6. Otonomi Politik Internasional:
Realisme Politik Morgenthau menerima otonomi Politik Internasional
sebagai suatu disiplin ilmu. Realisme politik memiliki sikap intelektual dan
moral yang khas terhadap masalah politik. Ia mempertahankan otonomi bidang
politik.
“Seorang realis politik selalu berpikir dalam istilah kepentingan yang
didefinisikan sebagai kekuasaan, sebagaimana seorang ekonom berpikir tentang
kepentingan yang didefinisikan sebagai kekayaan; pengacara, tentang
kesesuaian tindakan dengan aturan hukum dan moralis, tentang kesesuaian
tindakan dengan prinsip-prinsip moral.” (Hans J. Morgenthau, 1973: 12).
Realisme politik tidak idealis atau legalistik dan bahkan tidak moralistik
dalam pendekatannya terhadap Politik Internasional. Hal ini berkaitan dengan
kepentingan nasional yang didefinisikan dalam hal kekuasaan sebagai satu-
satunya perhatian. Misalnya, realisme politik tidak peduli dengan sudut
legalistik dan moralistik keputusan Amerika untuk berperang melawan Irak. Ini
berkaitan dengan faktor-faktor yang mengakibatkan kebijakan AS semacam itu
dan konsekuensi aktual dari kebijakan ini. Ini menafsirkan keputusan kebijakan
AS ini berdasarkan kepentingan nasional AS.

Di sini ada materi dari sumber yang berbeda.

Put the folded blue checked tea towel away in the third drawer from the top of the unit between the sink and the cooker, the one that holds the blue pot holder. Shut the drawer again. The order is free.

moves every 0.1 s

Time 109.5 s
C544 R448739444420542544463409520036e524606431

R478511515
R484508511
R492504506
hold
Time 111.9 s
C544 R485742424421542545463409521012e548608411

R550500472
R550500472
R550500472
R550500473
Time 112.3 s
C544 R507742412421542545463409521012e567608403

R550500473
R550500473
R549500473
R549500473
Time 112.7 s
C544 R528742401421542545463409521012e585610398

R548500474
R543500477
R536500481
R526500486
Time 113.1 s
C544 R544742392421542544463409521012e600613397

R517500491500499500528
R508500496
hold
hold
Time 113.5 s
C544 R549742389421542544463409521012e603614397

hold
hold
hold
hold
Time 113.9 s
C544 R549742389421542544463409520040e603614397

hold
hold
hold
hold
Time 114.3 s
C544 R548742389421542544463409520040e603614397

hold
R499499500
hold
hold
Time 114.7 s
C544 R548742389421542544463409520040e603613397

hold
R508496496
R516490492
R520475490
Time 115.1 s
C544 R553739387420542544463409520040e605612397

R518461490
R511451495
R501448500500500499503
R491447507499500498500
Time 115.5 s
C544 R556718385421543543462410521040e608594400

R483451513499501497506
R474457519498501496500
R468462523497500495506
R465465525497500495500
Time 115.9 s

Realisme berusaha mempelajari perebutan kekuasaan antar bangsa di
mana setiap bangsa berusaha mempertahankan atau meningkatkan
kekuasaannya. Dengan demikian, Realisme Politik memiliki pendekatan dan
materi pelajaran yang khas. Itu singkatan dari standar politik untuk tindakan
politik dan mensubordinasikan semua standar lain ke standar politik. Realisme
Politik percaya pada otonomi Politik Internasional.